Pour que les politiciens se mettent d’emblée au diapason, les textes juridiques furent systématiquement édités en italien. Véritable institution du parlement fédéral pendant près de deux siècles, les traducteurs en perdirent leur… latin. Ils se reconvertirent en scribes au service de la propagande. Le budget fédéral économisa des millions grâce à l’uniformisation des véhicules identitaires de l’information.
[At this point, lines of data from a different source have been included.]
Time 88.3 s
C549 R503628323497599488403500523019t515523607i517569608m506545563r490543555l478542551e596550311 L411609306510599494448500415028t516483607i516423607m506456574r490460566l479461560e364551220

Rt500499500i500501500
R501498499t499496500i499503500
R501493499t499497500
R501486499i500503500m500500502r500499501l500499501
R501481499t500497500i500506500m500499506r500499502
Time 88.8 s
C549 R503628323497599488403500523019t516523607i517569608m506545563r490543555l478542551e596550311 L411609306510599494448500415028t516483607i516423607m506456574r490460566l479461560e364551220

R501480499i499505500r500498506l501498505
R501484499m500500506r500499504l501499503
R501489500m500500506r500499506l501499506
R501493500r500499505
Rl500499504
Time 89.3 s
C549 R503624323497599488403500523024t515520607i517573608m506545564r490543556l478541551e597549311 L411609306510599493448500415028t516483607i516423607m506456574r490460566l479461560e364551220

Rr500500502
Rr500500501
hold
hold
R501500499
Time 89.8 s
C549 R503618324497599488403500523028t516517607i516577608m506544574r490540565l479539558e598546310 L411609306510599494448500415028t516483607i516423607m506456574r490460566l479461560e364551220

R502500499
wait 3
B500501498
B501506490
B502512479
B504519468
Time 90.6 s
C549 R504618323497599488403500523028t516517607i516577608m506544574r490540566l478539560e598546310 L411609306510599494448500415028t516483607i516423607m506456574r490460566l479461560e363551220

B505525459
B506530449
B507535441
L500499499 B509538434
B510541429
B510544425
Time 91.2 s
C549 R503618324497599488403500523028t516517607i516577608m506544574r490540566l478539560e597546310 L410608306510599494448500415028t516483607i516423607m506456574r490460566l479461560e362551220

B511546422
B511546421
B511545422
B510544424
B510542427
À l’étranger, l’image de la Suisse connut un gain remarquable. Des quatre langues nationales appartenant désormais au passé, l’italien était la plus populaire, celle que l’on identifiait le moins à une oppression récente. D’une certaine manière, l’Europe, voire le monde, n’était jamais sorti de l’empire romain dont se réclament les italophones. Le peuple revendiquait du pain et des jeux, les guerres alimentaient le quotidien lointain, seuls changeaient les borborygmes de velus barbares.
Contre l’anglicisation de la Suisse
Du haut de son Olympe, Dante Verdi mesurait les progrès accomplis dans la lutte contre l’anglicisation de la Suisse et de la planète. L’aversion que lui inspirait l’anglais, il l’avait développée depuis ce voyage en train entre Bellinzone et Altdorf. Déclarant ne pas savoir le français, encore moins l’italien, le contrôleur des CFF n’avait pas souhaité s’exprimer en Hochdeutsch non plus. La conversation s’était déroulée en anglais. Ce jour-là, Verdi prit conscience d’un double péril. Le problème ne découlait pas seulement d’un impérialisme culturel, importé du consumérisme anglophone. Il tenait tout autant à une dictature locale, le provincialisme du dialecte.Épisodiquement, des Suisses issus d’une minorité avaient tenté de secouer le joug. En 2014, le député tessinois Marco Romano s’était adressé au Conseil fédéral en des termes provocants : « Faut-il modifier l’article 4 de la Constitution et faire du suisse-allemand une langue nationale en lieu et place de l’allemand ? » Le gouvernement avait répondu par une lapalissade et on en était resté là.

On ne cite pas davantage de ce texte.